Ensuite, il est utile de classer les données par sensibilité. Toutes les informations ne nécessitent pas le même traitement. Des supports marketing publics n’ont pas la même valeur qu’un dossier RH, une déclaration fiscale, un fichier client ou une documentation technique confidentielle. Cette classification permet de définir où un cloud souverain apporte une valeur concrète. Elle évite aussi de lancer une migration trop large, coûteuse et difficile à piloter.

Une PME devrait ensuite interroger les fournisseurs de manière structurée. Il est prudent de demander où les données sont hébergées, quelles lois encadrent le contrat, qui peut techniquement accéder aux données, comment les sauvegardes sont réalisées, quels sous-traitants interviennent et comment les données peuvent être restituées. Il faut aussi vérifier la documentation disponible, les engagements de support et les possibilités d’intégration avec les outils déjà en place.

Avant une migration complète, un projet pilote est souvent préférable. L’entreprise peut tester une solution souveraine sur un périmètre limité : sauvegarde de documents critiques, stockage de dossiers sensibles, environnement collaboratif pour une équipe, ou hébergement d’une application non vitale. Ce pilote permet de vérifier la performance, l’ergonomie, la gestion des droits et la qualité du support sans mettre toute l’activité sous pression.

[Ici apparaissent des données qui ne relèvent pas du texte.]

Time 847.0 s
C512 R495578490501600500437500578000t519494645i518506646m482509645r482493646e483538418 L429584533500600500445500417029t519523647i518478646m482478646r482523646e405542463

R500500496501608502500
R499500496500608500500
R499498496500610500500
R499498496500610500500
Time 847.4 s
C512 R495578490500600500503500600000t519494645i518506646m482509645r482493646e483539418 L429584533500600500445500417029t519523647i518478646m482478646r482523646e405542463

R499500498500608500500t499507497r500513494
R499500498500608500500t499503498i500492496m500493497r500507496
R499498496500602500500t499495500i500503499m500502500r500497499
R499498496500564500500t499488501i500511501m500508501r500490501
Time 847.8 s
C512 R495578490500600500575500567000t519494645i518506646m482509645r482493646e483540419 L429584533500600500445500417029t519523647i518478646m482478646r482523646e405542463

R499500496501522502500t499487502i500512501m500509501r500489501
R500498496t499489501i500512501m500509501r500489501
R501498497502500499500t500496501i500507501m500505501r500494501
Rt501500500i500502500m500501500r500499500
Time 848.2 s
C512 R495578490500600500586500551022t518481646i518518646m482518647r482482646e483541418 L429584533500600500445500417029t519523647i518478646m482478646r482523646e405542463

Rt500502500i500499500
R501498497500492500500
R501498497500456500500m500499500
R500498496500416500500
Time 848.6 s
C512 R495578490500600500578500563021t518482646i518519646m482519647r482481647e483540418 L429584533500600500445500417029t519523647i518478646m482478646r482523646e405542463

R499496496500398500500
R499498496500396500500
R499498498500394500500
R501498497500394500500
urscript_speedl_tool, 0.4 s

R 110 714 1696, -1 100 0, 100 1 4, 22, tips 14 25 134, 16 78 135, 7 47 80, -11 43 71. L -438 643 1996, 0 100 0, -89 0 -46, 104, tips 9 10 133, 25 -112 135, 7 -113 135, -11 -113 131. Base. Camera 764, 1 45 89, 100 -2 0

Enfin, il est recommandé d’impliquer plusieurs compétences. Le responsable informatique ou le prestataire IT évalue l’architecture et la sécurité. La direction arbitre les risques et les coûts. Les RH et la comptabilité identifient les données sensibles. Une fiduciaire ou un conseiller spécialisé peut aider à mettre en cohérence les choix techniques avec les obligations de protection des données, de conservation documentaire et de continuité d’activité. Pour les cas sensibles, une validation juridique ou fiscale au cas par cas reste indispensable.

À retenir

Le cloud souverain n’est pas une mode réservée aux grandes administrations. Pour une PME suisse, il peut devenir un outil de maîtrise des risques, à condition d’être abordé de façon pragmatique. Les initiatives publiques, comme le Swiss Government Cloud, confirment l’importance du sujet, même si cette infrastructure ne sera pas ouverte au secteur privé. Les entreprises doivent donc construire leur propre stratégie avec les offres disponibles sur le marché.

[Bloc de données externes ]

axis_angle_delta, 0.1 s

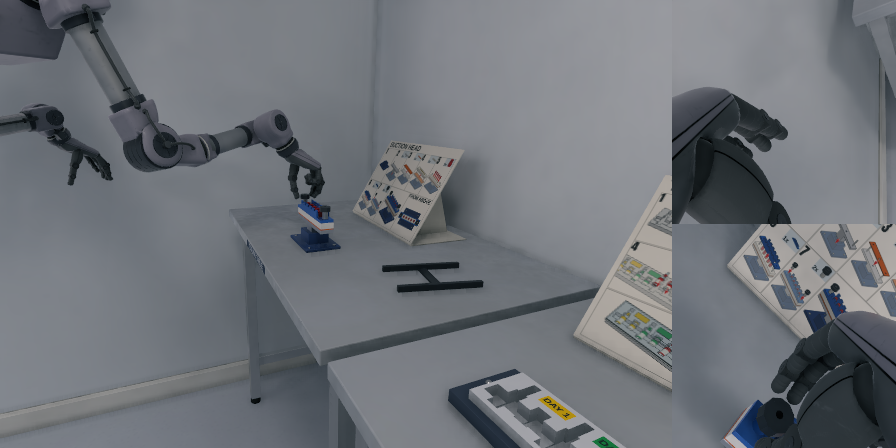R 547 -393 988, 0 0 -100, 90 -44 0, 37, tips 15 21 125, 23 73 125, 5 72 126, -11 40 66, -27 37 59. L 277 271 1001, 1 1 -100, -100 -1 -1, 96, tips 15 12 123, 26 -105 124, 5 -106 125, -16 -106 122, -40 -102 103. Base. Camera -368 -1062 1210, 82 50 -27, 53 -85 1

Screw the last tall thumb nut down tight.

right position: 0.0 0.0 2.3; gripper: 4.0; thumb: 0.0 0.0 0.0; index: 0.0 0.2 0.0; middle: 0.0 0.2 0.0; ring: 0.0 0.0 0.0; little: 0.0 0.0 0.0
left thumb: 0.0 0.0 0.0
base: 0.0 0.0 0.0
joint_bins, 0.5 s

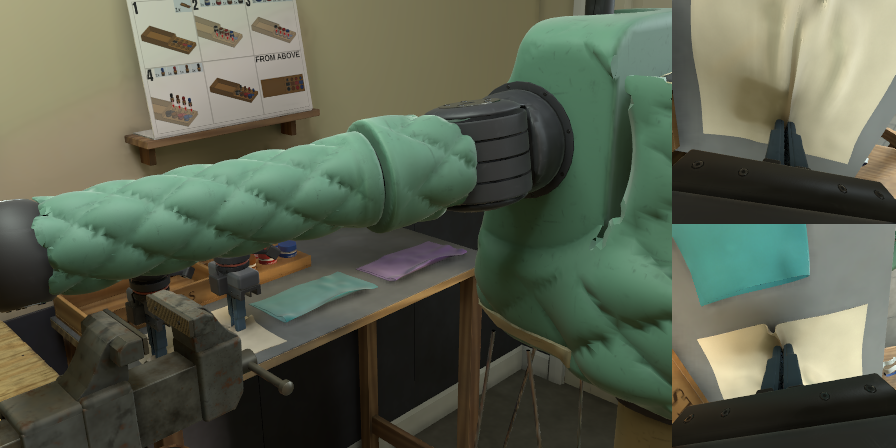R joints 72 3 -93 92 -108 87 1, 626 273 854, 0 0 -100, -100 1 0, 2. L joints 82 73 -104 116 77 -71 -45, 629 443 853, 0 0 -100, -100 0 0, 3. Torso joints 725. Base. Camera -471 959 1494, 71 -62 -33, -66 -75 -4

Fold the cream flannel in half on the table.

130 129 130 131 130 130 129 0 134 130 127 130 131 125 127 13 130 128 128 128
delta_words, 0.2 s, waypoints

  • Commencez par inventorier vos services cloud actuels : stockage, messagerie, comptabilité, salaires, CRM, sauvegardes et applications métier. Sans cette vue d’ensemble, il est difficile d’évaluer les risques réels.
  • Classez vos données selon leur sensibilité. Les dossiers RH, données clients, pièces comptables, contrats et documents confidentiels peuvent justifier des garanties plus élevées qu’un contenu de communication courant.
  • Ne vous fiez pas uniquement au terme « souverain ». Demandez des informations concrètes sur l’hébergement, les sous-traitants, les accès administrateurs, la restitution des données et les engagements de sécurité.
  • Comparez les offres suisses, européennes ou spécialisées selon vos besoins réels. Des acteurs comme Infomaniak sont cités dans le dossier pour le marché suisse, tandis que le brief mentionne Nubevia comme alternative française aux grands clouds américains.
  • Prévoyez un pilote avant une migration large. Tester une sauvegarde, un espace documentaire ou une équipe limitée permet de vérifier l’intégration, l’ergonomie et le support sans perturber toute l’entreprise.
  • Faites valider les choix sensibles par des professionnels. Les obligations liées à la LPD, aux contrats, aux données du personnel ou aux flux internationaux doivent être appréciées au cas par cas.

En résumé, la souveraineté numérique n’est pas une décision binaire entre cloud global et cloud local. C’est un équilibre entre sécurité, conformité, efficacité, coûts et indépendance. Une PME qui documente ses choix, garde la maîtrise de ses données critiques et prévoit une stratégie de sortie sera mieux armée, quel que soit le fournisseur retenu.